First of all we see that there is set of 10 numbers and every even term is negative.

Second it's not hard to get this numbers: \(\frac{1}{2}\), \(-\frac{1}{4}\), \(\frac{1}{8}\), \(-\frac{1}{16}\), \(\frac{1}{32}\)... enough for calculations, we see pattern now.

And now the main part: adding them up is quite a job, after calculations you'll get \(\frac{341}{1024}\). You can add them up by pairs but it's also time consuming. Once we've done it we can conclude that it's more than \(\frac{1}{4}\) and less than \(\frac{1}{2}\), so answer is D.

BUT there is shortcut:

Sequence \(\frac{1}{2}\), \(-\frac{1}{4}\), \(\frac{1}{8}\), \(-\frac{1}{16}\), \(\frac{1}{32}\)... represents geometric progression with first term \(\frac{1}{2}\) and the common ratio of \(-\frac{1}{2}\).

Now, the sum of infinite geometric progression with common ratio |r|<1[/m], is \(sum=\frac{b}{1-r}\), where \(b\) is the first term.

So, if the sequence were infinite then the sum would be: \(\frac{\frac{1}{2}}{1-(-\frac{1}{2})}=\frac{1}{3}\)

This means that no matter how many number (terms) we have their sum will never be more then \(\frac{1}{3}\) (A, B and C are out).

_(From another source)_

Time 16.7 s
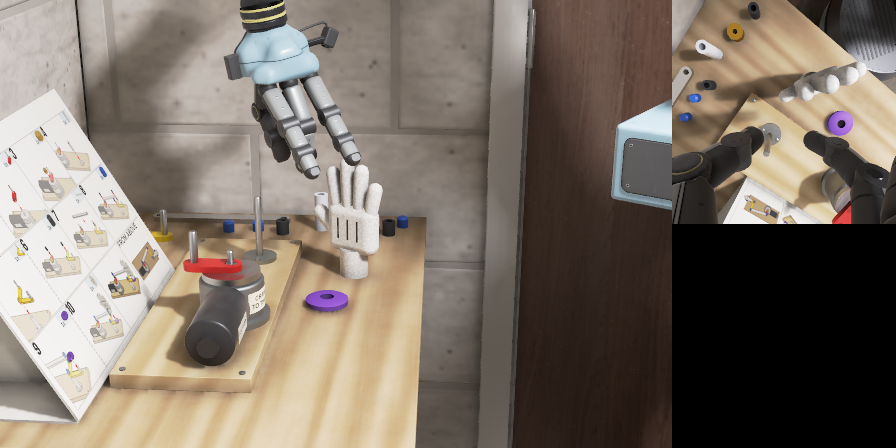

Also this means that the sum of our sequence is very close to \(\frac{1}{3}\) and for sure more than \(\frac{1}{4}\) (E out). So the answer is D.

Answer: D.

Other solutions at: sequence-can-anyone-help-with-this-question-88628.html#p668661


Alternative, if you use the geometric series formula.

S = \frac{a(1-r^n)}{1-r}

where a = first term, r = multiple factor, n = # of terms.

Hi Bunuel, how are these two formula different? Thank you.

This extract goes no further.